Constructing MDR‐TB therapy regimens is recognized as a difficult balancing act, with several of the agents available being expensive and toxic, and of uncertain antituberculous efficacy due to limited evidence from clinical trials (Chang 2013a). This is especially true for XDR‐TB. This has led to efforts being channeled towards investigation of new and existing drugs and regimens, with a drive to standardize trial design and reporting (Mitnick 2015), and focus on low‐resource settings which are disproportionately affected by TB and MDR‐TB globally (Sloan 2016).

Description of the intervention

The recently updated WHO guidelines for treatment of drug‐resistant TB suggest linezolid as a "group C: other core second‐line agent", and recommend that two such drugs are required within a core drug‐resistant TB regimen (WHO 2016). However, concerns about serious adverse effects prompt the guidelines to state that, where close monitoring for adverse events is not available, "linezolid would best be reserved for MDR‐TB patients who have additional drug resistance...or who are intolerant to other components of the core regimen" (WHO 2016).

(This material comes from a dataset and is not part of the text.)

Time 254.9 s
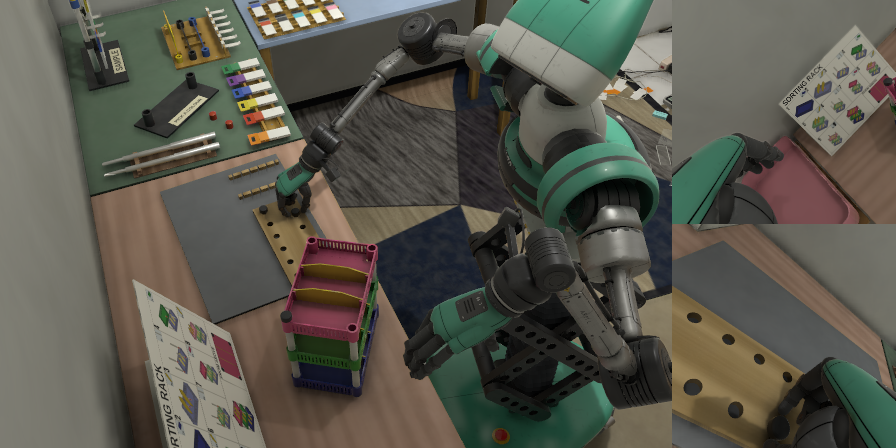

This upgrades the status of linezolid, which in the previous iteration of the WHO drug‐resistant TB guidelines was a "group 5" drug (WHO 2011). Evidence of efficacy and safety of group 5 drugs was deemed insufficient to recommend their use as core drugs within a regimen. In fact, the number of cases treated was so small that the evidence for linezolid was not analysed separately for the WHO 2011 guidelines.

Subsequent publications have suggested linezolid may have a more significant role in regimens, especially in the context of XDR‐TB. The International Union Against TB and Lung Disease guidelines recommend it should be the third drug to consider within group 5 (Caminero 2013).

Three meta‐analyses have examined the evidence for linezolid in drug‐resistant TB (Cox 2012; Sotgiu 2012; Zhang 2015). They include mostly observational data, much of it retrospective, and few randomized trials have been undertaken. There is much debate surrounding linezolid, without consensus, due to the lack of high quality evidence. Many suggest it should be more widely used, hence its upgrade in the recent WHO guidelines (Caminero 2015; WHO 2016).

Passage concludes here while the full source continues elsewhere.